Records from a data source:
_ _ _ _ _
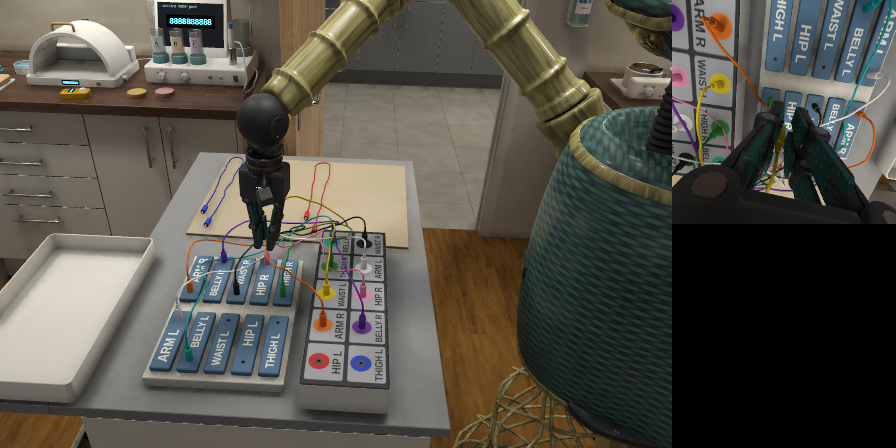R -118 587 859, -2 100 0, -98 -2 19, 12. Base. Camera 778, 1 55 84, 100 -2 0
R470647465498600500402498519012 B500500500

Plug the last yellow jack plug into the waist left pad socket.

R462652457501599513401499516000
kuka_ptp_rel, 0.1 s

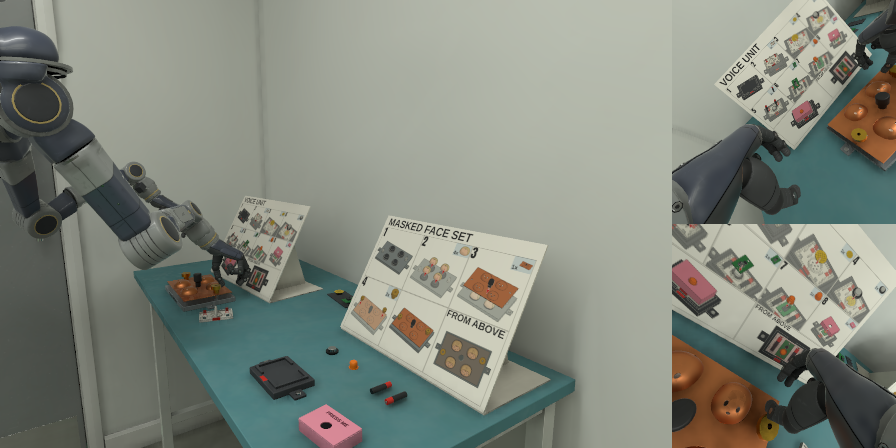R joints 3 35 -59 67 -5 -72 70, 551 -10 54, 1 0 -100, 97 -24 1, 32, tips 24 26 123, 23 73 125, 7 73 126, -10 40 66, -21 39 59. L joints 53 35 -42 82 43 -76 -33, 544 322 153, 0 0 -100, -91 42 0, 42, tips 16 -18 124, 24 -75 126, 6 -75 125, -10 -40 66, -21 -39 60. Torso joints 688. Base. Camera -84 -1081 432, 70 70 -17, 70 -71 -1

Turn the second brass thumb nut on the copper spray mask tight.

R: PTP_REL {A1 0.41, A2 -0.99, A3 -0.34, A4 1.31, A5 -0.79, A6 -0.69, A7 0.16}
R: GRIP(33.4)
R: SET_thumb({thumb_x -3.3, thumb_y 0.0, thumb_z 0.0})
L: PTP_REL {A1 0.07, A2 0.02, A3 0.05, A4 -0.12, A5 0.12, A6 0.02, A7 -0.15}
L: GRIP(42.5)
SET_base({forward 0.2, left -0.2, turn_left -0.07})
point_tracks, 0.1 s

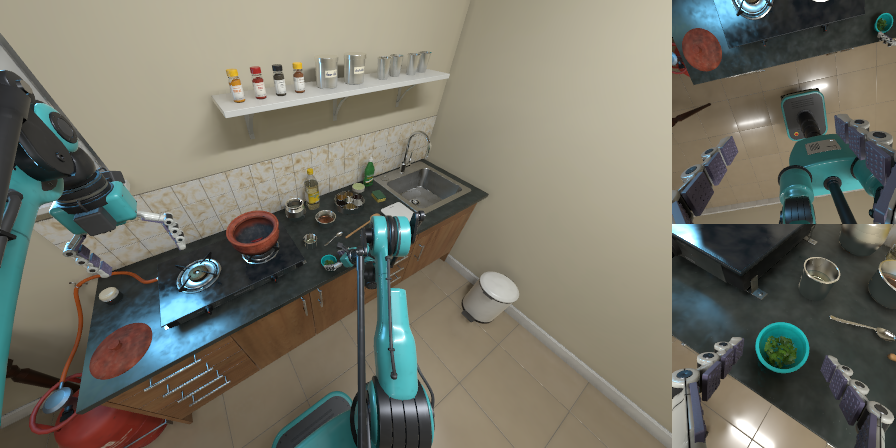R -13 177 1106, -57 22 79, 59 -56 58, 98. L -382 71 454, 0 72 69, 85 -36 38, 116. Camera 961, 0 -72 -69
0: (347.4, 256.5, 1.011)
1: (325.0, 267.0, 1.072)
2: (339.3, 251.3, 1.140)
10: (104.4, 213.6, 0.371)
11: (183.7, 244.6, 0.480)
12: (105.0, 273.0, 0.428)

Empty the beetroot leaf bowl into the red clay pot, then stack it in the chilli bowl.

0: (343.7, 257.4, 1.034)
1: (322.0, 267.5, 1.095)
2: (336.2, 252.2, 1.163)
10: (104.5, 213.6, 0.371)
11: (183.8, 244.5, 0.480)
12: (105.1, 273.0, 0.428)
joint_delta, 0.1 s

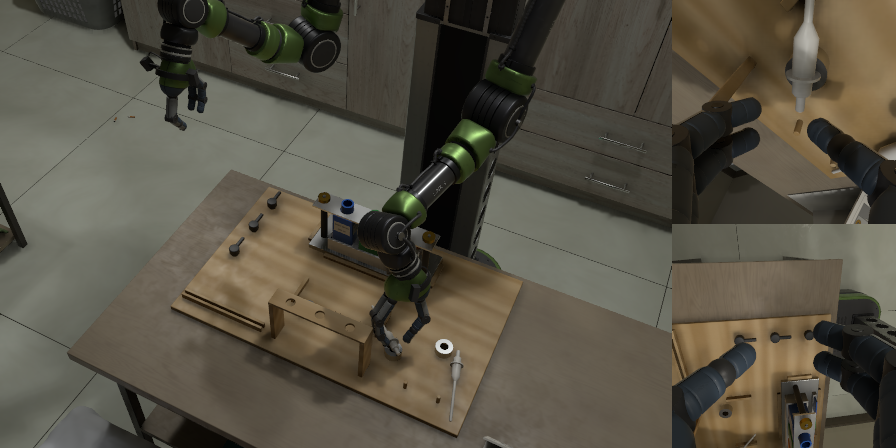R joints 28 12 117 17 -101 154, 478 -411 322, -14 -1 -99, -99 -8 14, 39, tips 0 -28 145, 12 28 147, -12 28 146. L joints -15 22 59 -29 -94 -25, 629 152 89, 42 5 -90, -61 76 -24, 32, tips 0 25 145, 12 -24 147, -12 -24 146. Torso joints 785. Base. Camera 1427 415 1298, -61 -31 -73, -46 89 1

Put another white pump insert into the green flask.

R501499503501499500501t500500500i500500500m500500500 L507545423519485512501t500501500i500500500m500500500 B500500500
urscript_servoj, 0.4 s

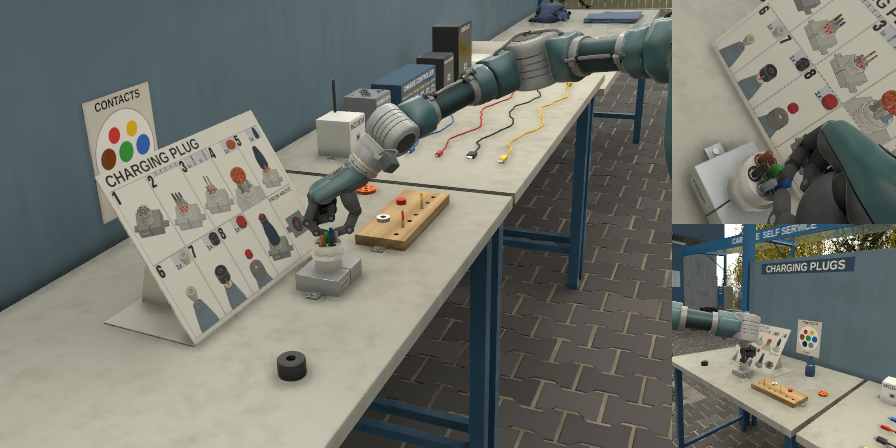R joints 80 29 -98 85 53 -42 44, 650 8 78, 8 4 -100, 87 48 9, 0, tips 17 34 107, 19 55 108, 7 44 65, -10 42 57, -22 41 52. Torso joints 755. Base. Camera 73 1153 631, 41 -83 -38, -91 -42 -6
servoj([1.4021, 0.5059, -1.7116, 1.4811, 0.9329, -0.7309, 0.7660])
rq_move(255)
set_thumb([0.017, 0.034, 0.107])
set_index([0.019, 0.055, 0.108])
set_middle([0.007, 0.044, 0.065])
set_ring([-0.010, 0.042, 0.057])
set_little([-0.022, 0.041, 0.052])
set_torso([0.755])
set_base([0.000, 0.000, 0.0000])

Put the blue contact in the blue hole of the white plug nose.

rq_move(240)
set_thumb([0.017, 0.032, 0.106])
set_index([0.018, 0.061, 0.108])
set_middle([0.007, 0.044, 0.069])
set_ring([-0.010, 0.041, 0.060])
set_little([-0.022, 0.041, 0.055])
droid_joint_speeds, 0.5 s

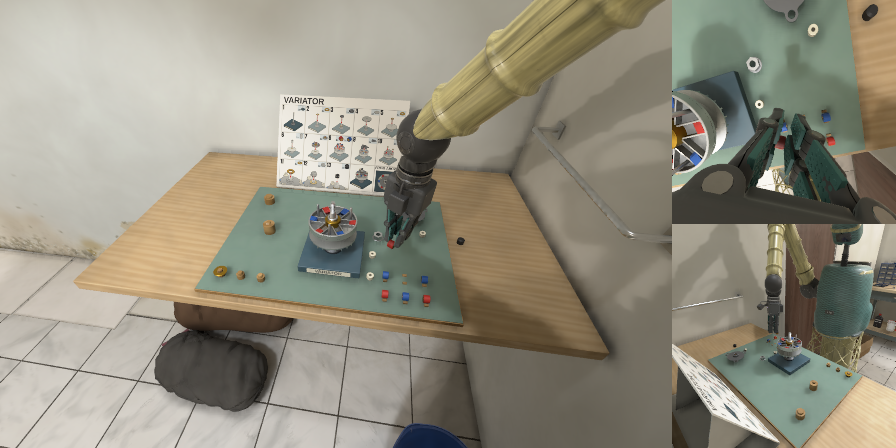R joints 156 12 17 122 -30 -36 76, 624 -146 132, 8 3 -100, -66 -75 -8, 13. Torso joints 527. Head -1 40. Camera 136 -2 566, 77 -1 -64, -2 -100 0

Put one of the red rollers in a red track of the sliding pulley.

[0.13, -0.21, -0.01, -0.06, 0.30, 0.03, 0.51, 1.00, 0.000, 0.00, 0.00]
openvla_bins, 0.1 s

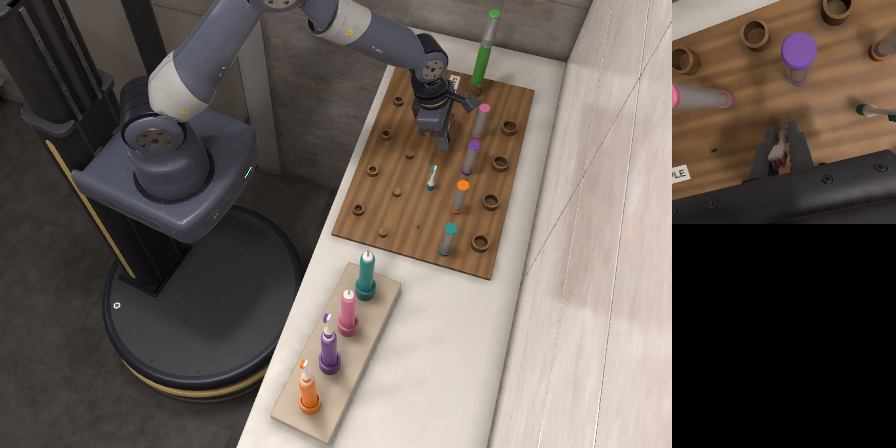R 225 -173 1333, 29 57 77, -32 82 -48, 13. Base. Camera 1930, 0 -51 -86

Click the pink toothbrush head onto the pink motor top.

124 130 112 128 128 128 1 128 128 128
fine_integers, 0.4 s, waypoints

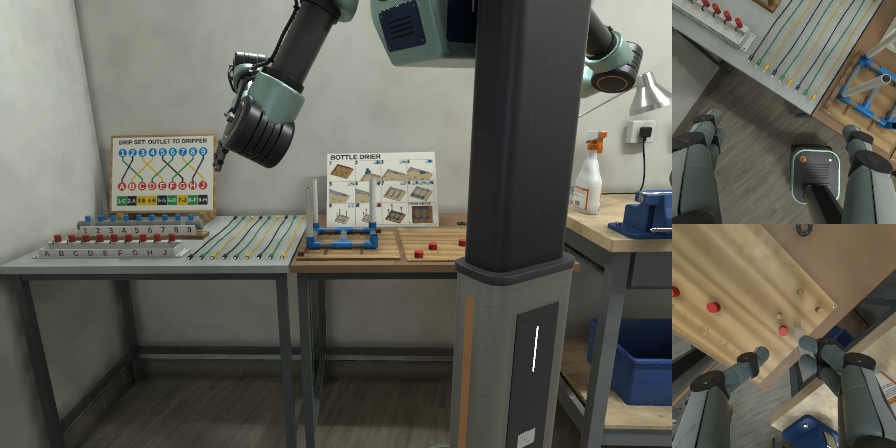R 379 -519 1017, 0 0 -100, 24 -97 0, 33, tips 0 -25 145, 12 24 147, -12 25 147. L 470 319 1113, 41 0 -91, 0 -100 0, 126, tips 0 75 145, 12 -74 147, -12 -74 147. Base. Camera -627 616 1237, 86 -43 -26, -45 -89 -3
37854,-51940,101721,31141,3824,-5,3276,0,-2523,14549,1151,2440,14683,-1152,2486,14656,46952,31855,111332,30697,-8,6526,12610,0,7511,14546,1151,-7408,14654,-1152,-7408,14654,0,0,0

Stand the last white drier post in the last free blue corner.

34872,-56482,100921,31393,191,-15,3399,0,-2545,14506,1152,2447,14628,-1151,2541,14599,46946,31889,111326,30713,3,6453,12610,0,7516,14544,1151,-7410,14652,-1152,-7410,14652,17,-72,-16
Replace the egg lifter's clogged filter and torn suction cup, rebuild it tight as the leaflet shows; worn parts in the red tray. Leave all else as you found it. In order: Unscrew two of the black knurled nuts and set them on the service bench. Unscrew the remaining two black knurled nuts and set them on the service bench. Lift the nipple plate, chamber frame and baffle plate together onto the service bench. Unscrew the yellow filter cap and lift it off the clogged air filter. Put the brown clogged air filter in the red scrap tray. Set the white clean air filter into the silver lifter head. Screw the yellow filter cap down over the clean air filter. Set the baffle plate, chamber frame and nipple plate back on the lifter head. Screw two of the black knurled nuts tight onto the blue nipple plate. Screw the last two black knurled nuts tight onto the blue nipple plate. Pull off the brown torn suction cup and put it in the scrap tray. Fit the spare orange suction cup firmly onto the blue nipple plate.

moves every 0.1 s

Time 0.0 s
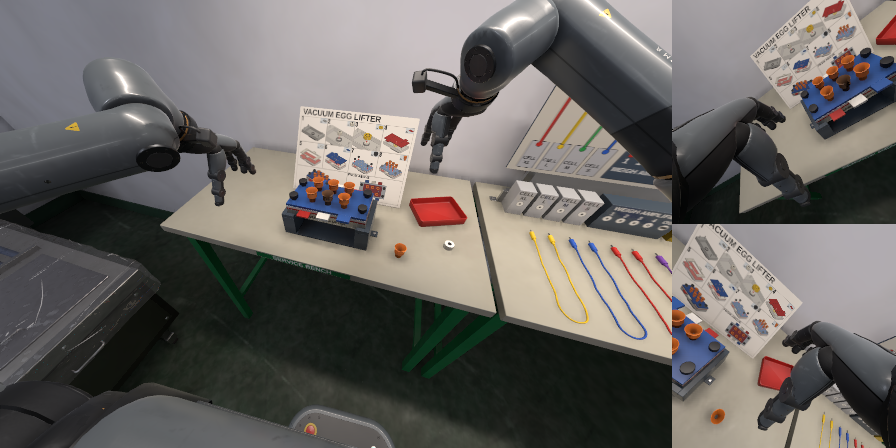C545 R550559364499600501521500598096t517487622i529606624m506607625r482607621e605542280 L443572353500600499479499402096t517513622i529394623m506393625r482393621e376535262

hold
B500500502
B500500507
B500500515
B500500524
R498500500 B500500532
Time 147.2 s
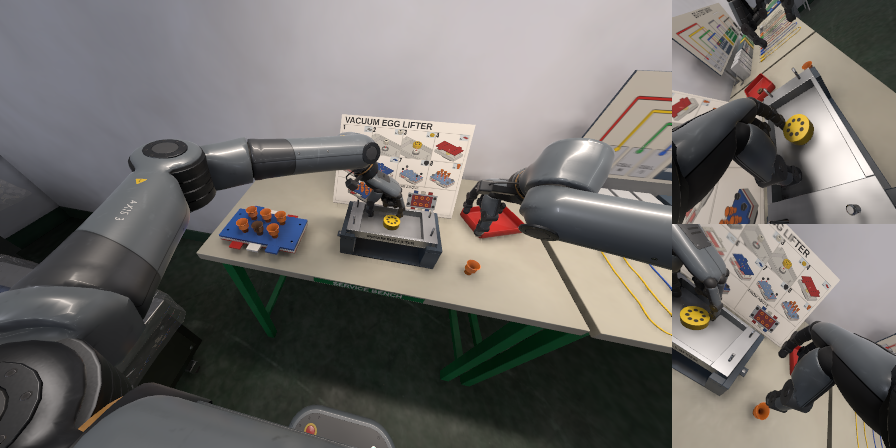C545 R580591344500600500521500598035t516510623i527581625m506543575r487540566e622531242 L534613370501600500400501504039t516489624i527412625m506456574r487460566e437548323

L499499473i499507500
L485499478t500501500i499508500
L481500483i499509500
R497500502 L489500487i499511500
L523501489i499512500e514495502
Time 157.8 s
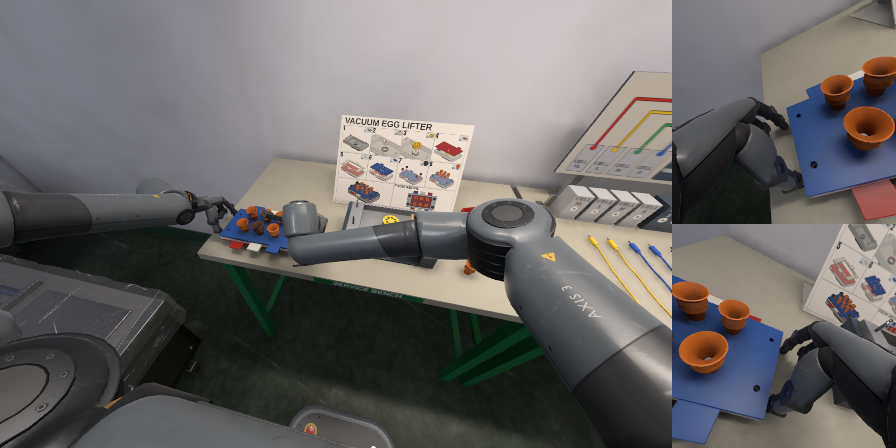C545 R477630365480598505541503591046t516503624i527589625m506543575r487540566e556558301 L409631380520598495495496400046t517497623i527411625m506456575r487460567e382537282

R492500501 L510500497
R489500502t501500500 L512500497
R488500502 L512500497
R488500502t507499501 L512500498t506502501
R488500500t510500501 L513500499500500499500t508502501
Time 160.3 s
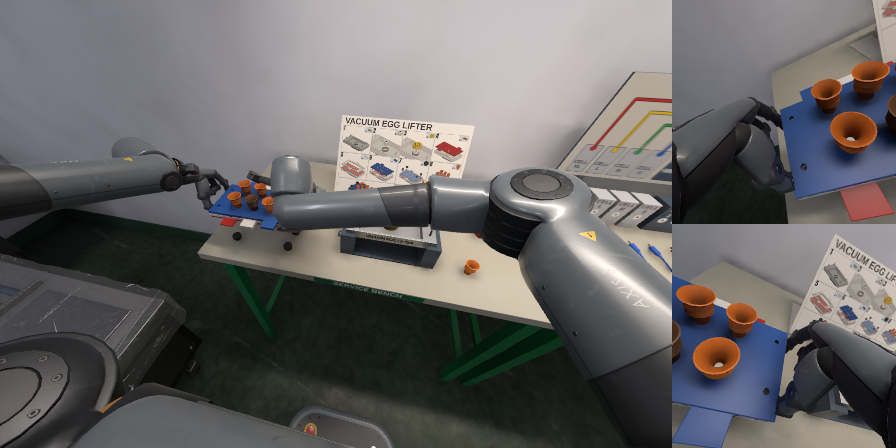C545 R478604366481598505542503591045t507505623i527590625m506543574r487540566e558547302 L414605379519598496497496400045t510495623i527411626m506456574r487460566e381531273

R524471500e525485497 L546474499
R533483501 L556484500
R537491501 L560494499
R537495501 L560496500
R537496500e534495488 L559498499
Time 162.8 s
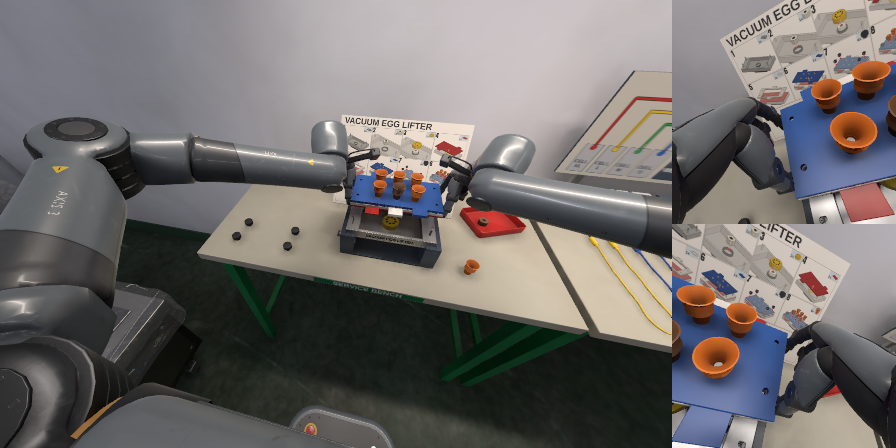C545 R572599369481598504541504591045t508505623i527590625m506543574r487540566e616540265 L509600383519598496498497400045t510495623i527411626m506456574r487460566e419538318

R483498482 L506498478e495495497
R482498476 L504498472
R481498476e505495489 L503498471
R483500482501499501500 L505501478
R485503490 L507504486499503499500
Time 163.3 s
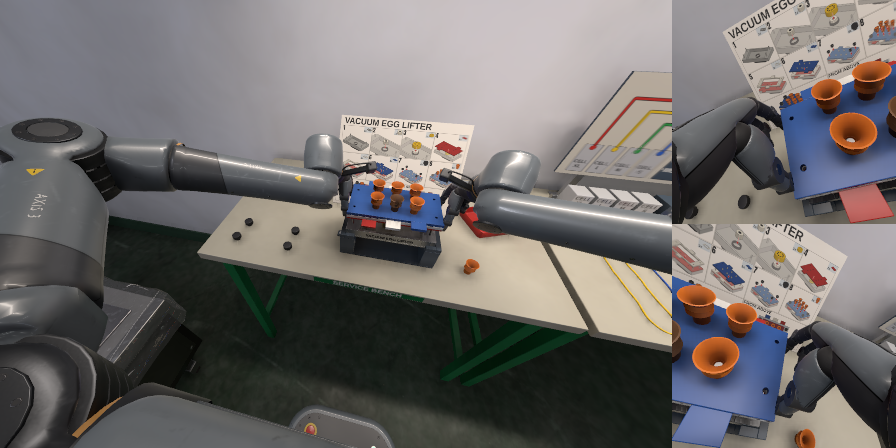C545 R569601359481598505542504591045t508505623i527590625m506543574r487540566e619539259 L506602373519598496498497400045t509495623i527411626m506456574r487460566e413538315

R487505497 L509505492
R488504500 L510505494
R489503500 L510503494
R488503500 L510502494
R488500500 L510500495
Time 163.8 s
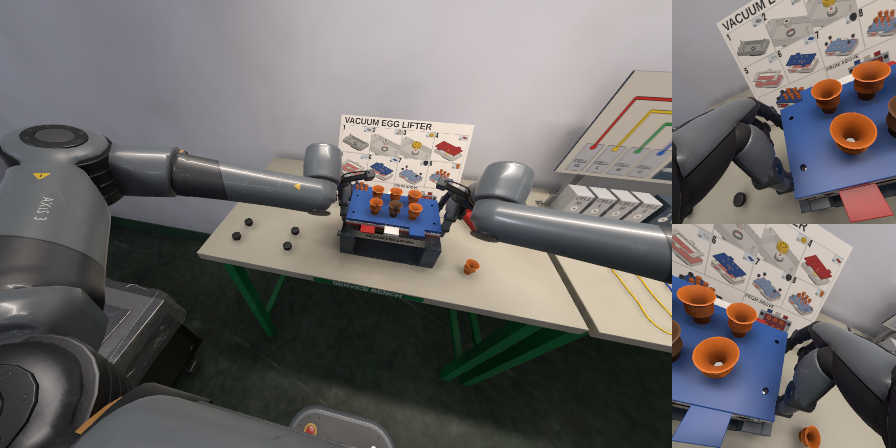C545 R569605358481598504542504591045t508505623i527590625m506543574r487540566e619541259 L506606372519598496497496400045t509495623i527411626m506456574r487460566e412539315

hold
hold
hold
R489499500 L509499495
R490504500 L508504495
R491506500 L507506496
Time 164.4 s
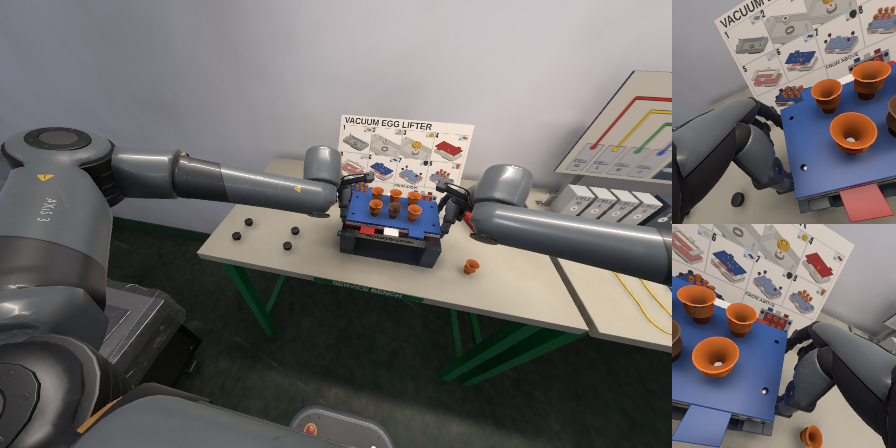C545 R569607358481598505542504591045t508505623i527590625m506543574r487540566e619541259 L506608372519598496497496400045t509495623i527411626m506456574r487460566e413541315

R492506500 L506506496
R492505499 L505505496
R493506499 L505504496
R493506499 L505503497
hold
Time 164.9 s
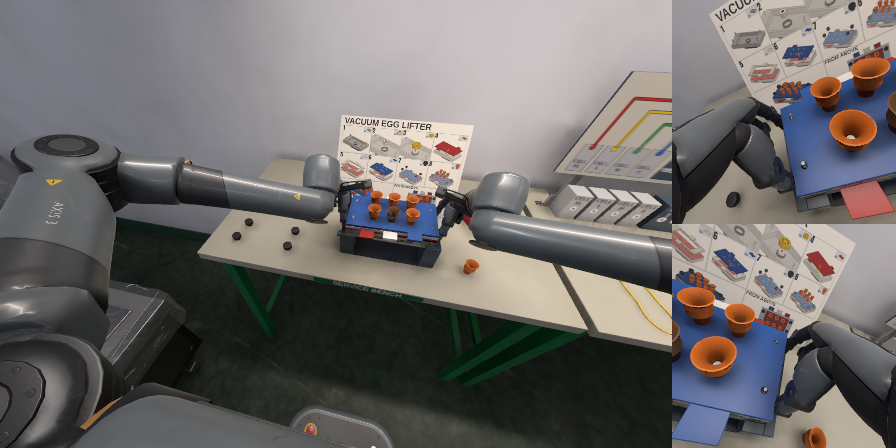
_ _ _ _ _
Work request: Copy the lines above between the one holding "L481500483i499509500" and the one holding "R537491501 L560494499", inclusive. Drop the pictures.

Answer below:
L481500483i499509500
R497500502 L489500487i499511500
L523501489i499512500e514495502
Time 157.8 s
C545 R477630365480598505541503591046t516503624i527589625m506543575r487540566e556558301 L409631380520598495495496400046t517497623i527411625m506456575r487460567e382537282

R492500501 L510500497
R489500502t501500500 L512500497
R488500502 L512500497
R488500502t507499501 L512500498t506502501
R488500500t510500501 L513500499500500499500t508502501
Time 160.3 s
C545 R478604366481598505542503591045t507505623i527590625m506543574r487540566e558547302 L414605379519598496497496400045t510495623i527411626m506456574r487460566e381531273

R524471500e525485497 L546474499
R533483501 L556484500
R537491501 L560494499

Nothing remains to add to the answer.